The decisions taken now regarding the introduction of live GMOs into Zambia’s agricultural and food systems will have intra- and intergenerational consequences, for the economy and for the sustainability and sovereignty of the food system. We therefore request and recommend:


  • Maintain the ban on Living Modified Organisms in Zambia, and prohibit environmental release of GMOs, crops or other occur. 
  • Maintain the Precautionary Principle and strong Liability and Redress mechanisms as a matter of fundamental principle relating to any work on Modern Biotechnology and GMOs. 
  • The Ministry of Green Economy and Environment halt the proposed revision of the Policy immediately and instead undertake extensive national evaluation and public hearings on the complete changes to the national position on genetic engineering to garner the positions of Zambians on this critical matter.
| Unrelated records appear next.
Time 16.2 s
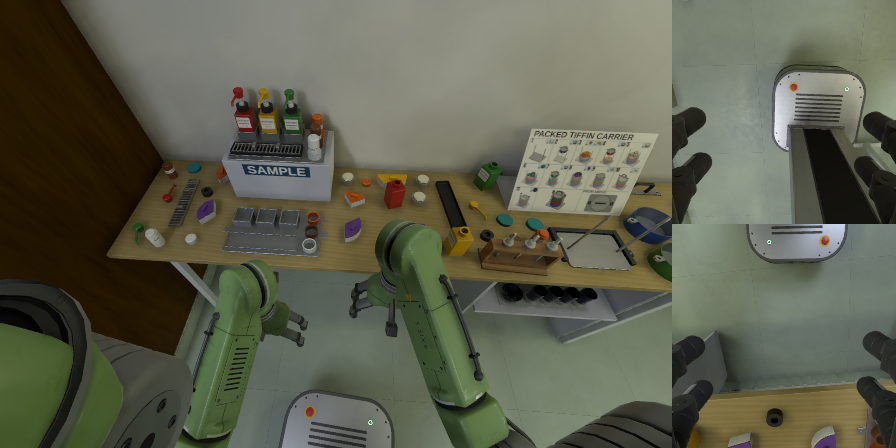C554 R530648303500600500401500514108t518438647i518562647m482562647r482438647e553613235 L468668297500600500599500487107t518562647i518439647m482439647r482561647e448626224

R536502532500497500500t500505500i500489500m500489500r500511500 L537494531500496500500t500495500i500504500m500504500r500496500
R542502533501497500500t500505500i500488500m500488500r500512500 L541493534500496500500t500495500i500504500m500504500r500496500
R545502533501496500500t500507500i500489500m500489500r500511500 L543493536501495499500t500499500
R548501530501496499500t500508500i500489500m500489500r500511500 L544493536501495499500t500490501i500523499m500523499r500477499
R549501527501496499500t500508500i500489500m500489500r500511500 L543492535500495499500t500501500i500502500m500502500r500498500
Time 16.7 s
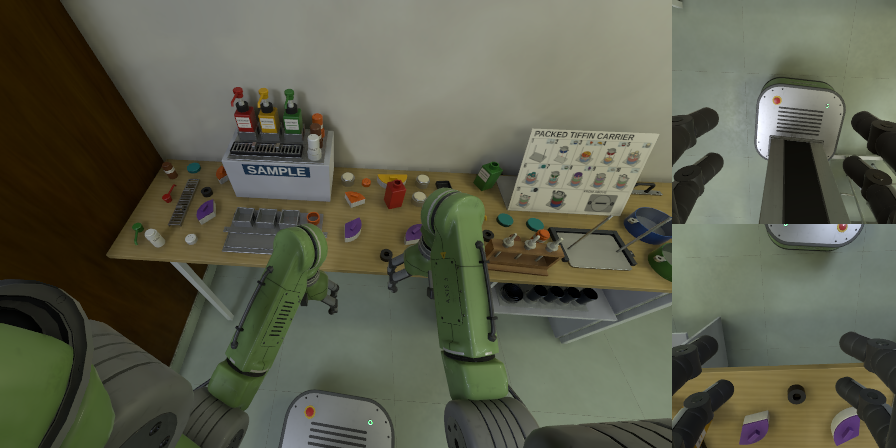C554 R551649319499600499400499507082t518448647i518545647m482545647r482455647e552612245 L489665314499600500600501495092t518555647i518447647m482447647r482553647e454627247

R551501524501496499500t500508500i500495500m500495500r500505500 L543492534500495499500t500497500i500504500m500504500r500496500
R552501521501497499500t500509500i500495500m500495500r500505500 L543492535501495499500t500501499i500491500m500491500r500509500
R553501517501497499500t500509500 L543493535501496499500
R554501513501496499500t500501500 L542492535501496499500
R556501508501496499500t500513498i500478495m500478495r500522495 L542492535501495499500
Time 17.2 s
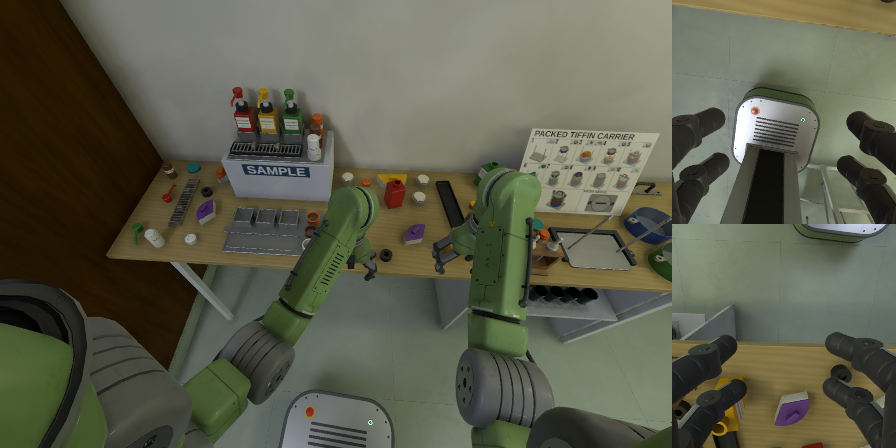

Many stakeholders have not been consulted regarding this significant change in national position and have a democratic right to such participation. This is also an important opportunity for the new government to ensure the National Biosafety Authority and the policies of Zambia, maintain positions of neutrality rather than prioritising the interests of foreign agencies and corporations, regional and international actors that have vested interests in Zambia embracing modern biotechnology.
  • Instead of silver bullet ‘solutions’ like GMOs, to build the Green Economy and address persistent food insecurity and poverty, effort and resources should be devoted to upholding the new government’s commitment to support agricultural and economic development that is meaningful for the majority, not an elite corporate and foreign minority. Particularly upholding the commitment to equitable livelihood development for women and youth. This requires a comprehensive support approach to diversify the agriculture sector,  build resilience to climate change, soil fertility, and long term nutritional security. Zambia needs stable food systems that provide a diversity of nutritious foods, not monocultures of a few commodity crops.


[1] 2018 meeting of the National Biosafety Authority to development guidelines for the contained use and confined field trials.
[2] Products containing GMOs use derivatives or ingredients that are produced from LMOs, like GM crops such as soya flour in bread that was made from GM soya, or Corn Flakes made with GM maize. Products containing processed GMOs may pose individual and population wide health risks, and should therefore be regulated accordingly, considering socio-economic and ethical aspects in full respect of human rights. However – risks here are contained – GM products are processed and so cannot reproduce in the environment. LMOs on the other hand, which include GM seed, organisms (like mosquitoes), viruses or bacteria, can cross, breed, reproduce and spread GE genes onto other natural organisms in the environment.
[3] Issues of environmental release and containment of GM organisms do not exist in international law, and so there are no international recourse mechanisms against transnational companies who control the technology should negative ecosystem or human impacts be encountered.